Für die Herstellung von Fenstern, Möbeln, Dachbalken und Bohlen für Fußböden wurde Fichtenholz verwendet, das sowohl wegen seiner Beständigkeit gegen kaltes Klima als auch wegen seiner vielfältigen Verwendbarkeit ideal war. Aus in Richtung der Maserung geschnittenem Lärchenholz wurden Schindeln hergestellt, d.h. als Ziegel verwendete Holzleisten, die nach der Verarbeitung einen Zentimeter dick waren und, mit großen Steinen beschwert, zur Dacheindeckung dienten. Fast alle Häuser von Lusern hatten ein solches Schindeldach, bis ein im Jahr 1911 ausgebrochener Brand diese Art von Dächern fast im ganzen Dorf verwüstete. Beim Wiederaufbau wurde daher zur Dacheindeckung verzinktes Blech verwendet.

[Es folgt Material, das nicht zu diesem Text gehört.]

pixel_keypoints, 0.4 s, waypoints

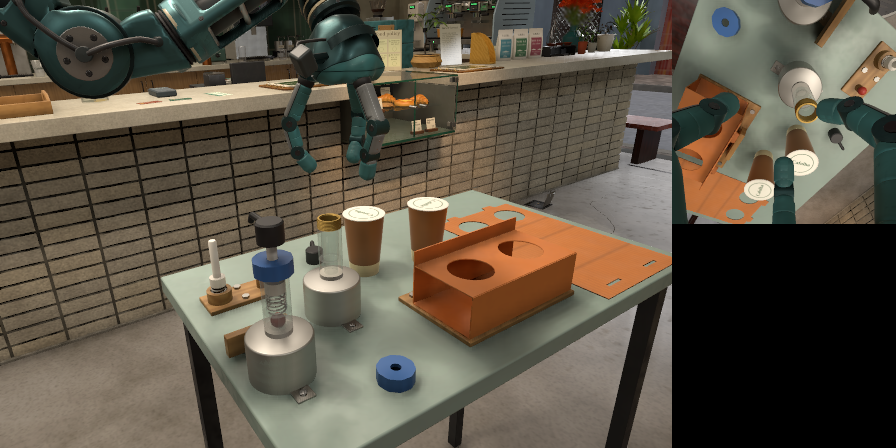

Zwischen Ende des neunzehnten und Anfang des zwanzigsten Jahrhunderts erleichterte der Bau von Straßennetzen zu militärischen Zwecken den Transport des Holzes zu den Verkaufs- und Verarbeitungsgebieten, wodurch der Holzhandel stark begünstigt wurde. Zwischen 1942 und 1943 spielte auch die Latschenkiefer eine wichtige Rolle, deren Holz in den Stahlwerken von Padua als Ersatz für Kohle verwendet wurde, so dass zum Schlagen des Holzes zimbrische Arbeiter eingesetzt wurden. Das Schlagen von Holz und die eventuelle Wiederaufforstung stellten für die lokale Gemeinschaft stets einen guten Beitrag zum Einkommen der Familien dar. Jugendliche und Frauen wurden auch zur Säuberung der Wälder von Astwerk und Rinden eingesetzt. Unverzichtbar war für die Familien von Lusern die Beschaffung von Brennholz für den häuslichen Gebrauch, das zur Versorgung der Öfen zum Heizen der Häuser und zur Zubereitung von Speisen benötigt wurde. Diesbezüglich spielten die Frauen von Lusern eine bedeutende Rolle, denn gerade sie waren es (die Männer waren fern, weil sie andernorts arbeiteten), die das Holz für den Winter herbeischaffen mussten. Ein Großteil des Waldes war jedoch Eigentum der Gemeindeverwaltung, so dass eine gute Alternative zum Erwerb von Waldfläche das Sammeln von Reisig (raisar), Rinde (roge) und Strünken (stokh) war, d.h. die Nutzung all dessen, was bei der Arbeit der Holzfäller auf dem Gelände zurückblieb. Das Holz wurde dann ordentlich in den Dachstöcken oder unter den Balkonen gestapelt und sehr sparsam verbraucht. Noch heute beantragen die Luserner bei der Gemeinde ein Stück Wald, um sich mit Holz zu versorgen. Das letzte Wort gebührt jedoch denjenigen, die den Waldbestand pflegen, d.h. der Forstbehörde, die sowohl die Anzahl der zu fällenden als auch die Art der neu zu pflanzenden Bäume bestimmt.